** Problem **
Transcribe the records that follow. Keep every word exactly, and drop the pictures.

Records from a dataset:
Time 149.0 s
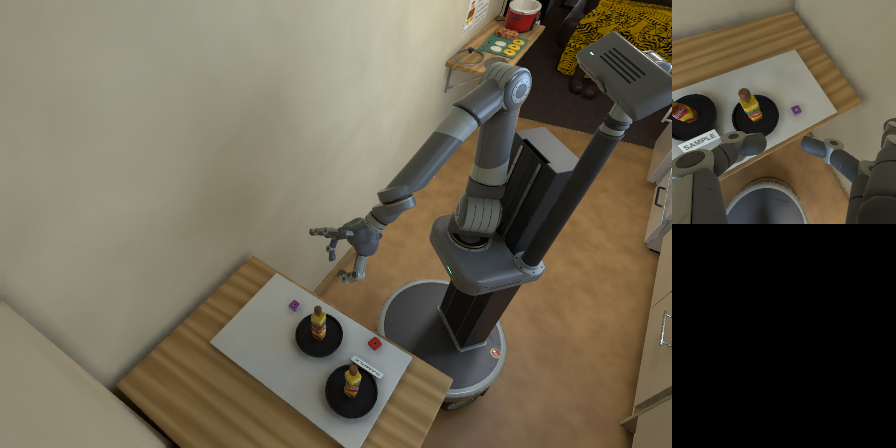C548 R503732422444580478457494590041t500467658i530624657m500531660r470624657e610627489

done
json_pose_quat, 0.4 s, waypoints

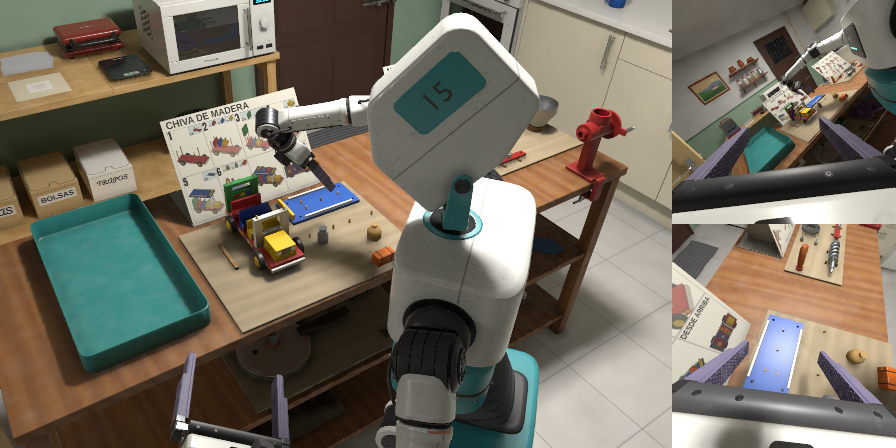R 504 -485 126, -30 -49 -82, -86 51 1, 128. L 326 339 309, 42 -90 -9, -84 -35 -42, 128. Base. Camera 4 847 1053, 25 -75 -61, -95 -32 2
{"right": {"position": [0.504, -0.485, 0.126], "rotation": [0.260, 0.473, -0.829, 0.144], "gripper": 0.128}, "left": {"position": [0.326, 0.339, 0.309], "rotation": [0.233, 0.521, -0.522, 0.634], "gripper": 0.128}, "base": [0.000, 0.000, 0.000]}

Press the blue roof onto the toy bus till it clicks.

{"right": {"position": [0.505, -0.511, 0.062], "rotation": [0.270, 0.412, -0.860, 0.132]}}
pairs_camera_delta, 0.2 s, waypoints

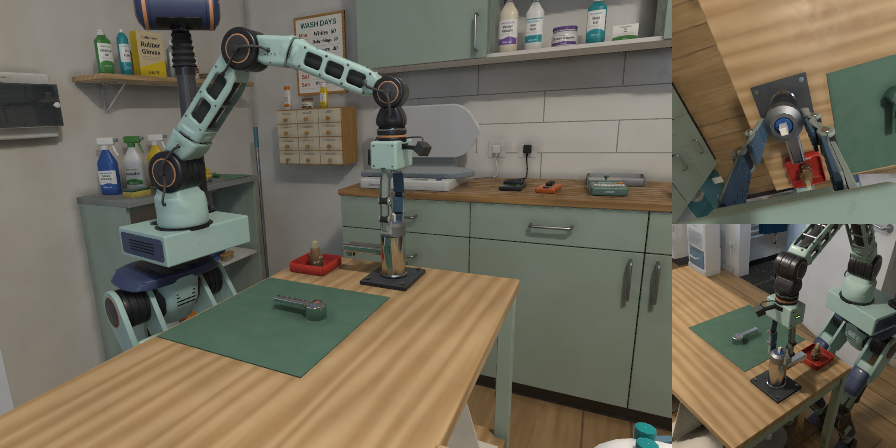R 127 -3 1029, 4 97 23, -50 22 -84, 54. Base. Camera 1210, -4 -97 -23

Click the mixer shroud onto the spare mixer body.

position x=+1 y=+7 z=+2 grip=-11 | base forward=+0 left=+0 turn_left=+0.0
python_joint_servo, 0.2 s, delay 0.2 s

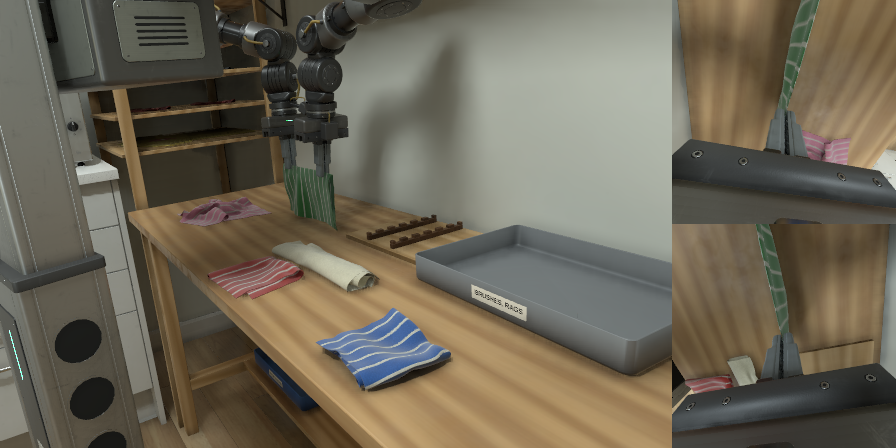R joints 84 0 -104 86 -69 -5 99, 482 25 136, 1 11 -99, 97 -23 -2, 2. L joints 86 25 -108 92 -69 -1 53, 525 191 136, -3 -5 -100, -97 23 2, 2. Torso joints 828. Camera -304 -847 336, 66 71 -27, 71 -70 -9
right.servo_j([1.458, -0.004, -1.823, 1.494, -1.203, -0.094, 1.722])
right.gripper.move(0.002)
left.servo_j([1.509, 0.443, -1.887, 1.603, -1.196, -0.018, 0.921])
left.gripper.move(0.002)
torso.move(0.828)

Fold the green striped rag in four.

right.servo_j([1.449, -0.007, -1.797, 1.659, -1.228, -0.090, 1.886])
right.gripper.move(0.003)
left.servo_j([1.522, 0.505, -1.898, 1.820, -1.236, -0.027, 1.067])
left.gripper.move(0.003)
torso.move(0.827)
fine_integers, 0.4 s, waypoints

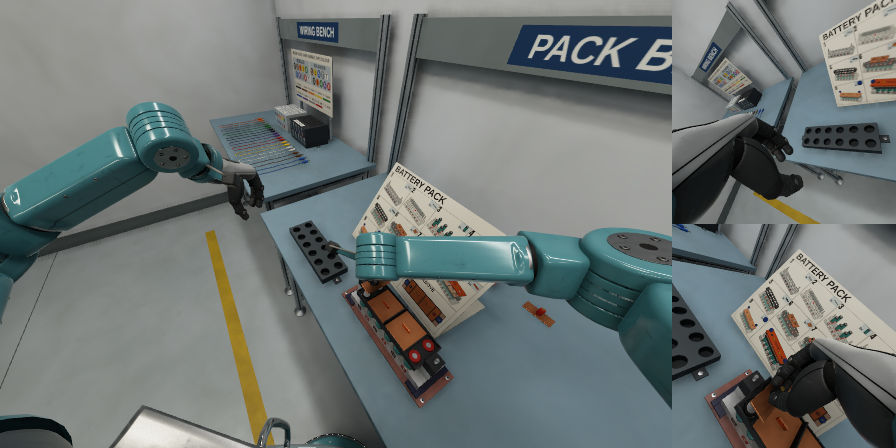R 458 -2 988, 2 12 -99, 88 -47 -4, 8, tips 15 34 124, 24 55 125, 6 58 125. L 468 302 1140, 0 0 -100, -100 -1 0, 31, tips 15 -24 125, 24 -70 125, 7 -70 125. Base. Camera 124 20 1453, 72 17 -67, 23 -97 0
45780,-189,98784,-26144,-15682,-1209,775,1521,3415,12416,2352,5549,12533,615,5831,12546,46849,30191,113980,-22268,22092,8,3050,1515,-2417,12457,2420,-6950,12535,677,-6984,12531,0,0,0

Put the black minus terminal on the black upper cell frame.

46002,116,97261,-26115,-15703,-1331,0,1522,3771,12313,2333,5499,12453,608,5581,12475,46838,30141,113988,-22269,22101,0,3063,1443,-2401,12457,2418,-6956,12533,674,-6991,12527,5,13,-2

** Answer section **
Time 149.0 s
C548 R503732422444580478457494590041t500467658i530624657m500531660r470624657e610627489

done
json_pose_quat, 0.4 s, waypoints

R 504 -485 126, -30 -49 -82, -86 51 1, 128. L 326 339 309, 42 -90 -9, -84 -35 -42, 128. Base. Camera 4 847 1053, 25 -75 -61, -95 -32 2
{"right": {"position": [0.504, -0.485, 0.126], "rotation": [0.260, 0.473, -0.829, 0.144], "gripper": 0.128}, "left": {"position": [0.326, 0.339, 0.309], "rotation": [0.233, 0.521, -0.522, 0.634], "gripper": 0.128}, "base": [0.000, 0.000, 0.000]}

Press the blue roof onto the toy bus till it clicks.

{"right": {"position": [0.505, -0.511, 0.062], "rotation": [0.270, 0.412, -0.860, 0.132]}}
pairs_camera_delta, 0.2 s, waypoints

R 127 -3 1029, 4 97 23, -50 22 -84, 54. Base. Camera 1210, -4 -97 -23

Click the mixer shroud onto the spare mixer body.

position x=+1 y=+7 z=+2 grip=-11 | base forward=+0 left=+0 turn_left=+0.0
python_joint_servo, 0.2 s, delay 0.2 s

R joints 84 0 -104 86 -69 -5 99, 482 25 136, 1 11 -99, 97 -23 -2, 2. L joints 86 25 -108 92 -69 -1 53, 525 191 136, -3 -5 -100, -97 23 2, 2. Torso joints 828. Camera -304 -847 336, 66 71 -27, 71 -70 -9
right.servo_j([1.458, -0.004, -1.823, 1.494, -1.203, -0.094, 1.722])
right.gripper.move(0.002)
left.servo_j([1.509, 0.443, -1.887, 1.603, -1.196, -0.018, 0.921])
left.gripper.move(0.002)
torso.move(0.828)

Fold the green striped rag in four.

right.servo_j([1.449, -0.007, -1.797, 1.659, -1.228, -0.090, 1.886])
right.gripper.move(0.003)
left.servo_j([1.522, 0.505, -1.898, 1.820, -1.236, -0.027, 1.067])
left.gripper.move(0.003)
torso.move(0.827)
fine_integers, 0.4 s, waypoints

R 458 -2 988, 2 12 -99, 88 -47 -4, 8, tips 15 34 124, 24 55 125, 6 58 125. L 468 302 1140, 0 0 -100, -100 -1 0, 31, tips 15 -24 125, 24 -70 125, 7 -70 125. Base. Camera 124 20 1453, 72 17 -67, 23 -97 0
45780,-189,98784,-26144,-15682,-1209,775,1521,3415,12416,2352,5549,12533,615,5831,12546,46849,30191,113980,-22268,22092,8,3050,1515,-2417,12457,2420,-6950,12535,677,-6984,12531,0,0,0

Put the black minus terminal on the black upper cell frame.

46002,116,97261,-26115,-15703,-1331,0,1522,3771,12313,2333,5499,12453,608,5581,12475,46838,30141,113988,-22269,22101,0,3063,1443,-2401,12457,2418,-6956,12533,674,-6991,12527,5,13,-2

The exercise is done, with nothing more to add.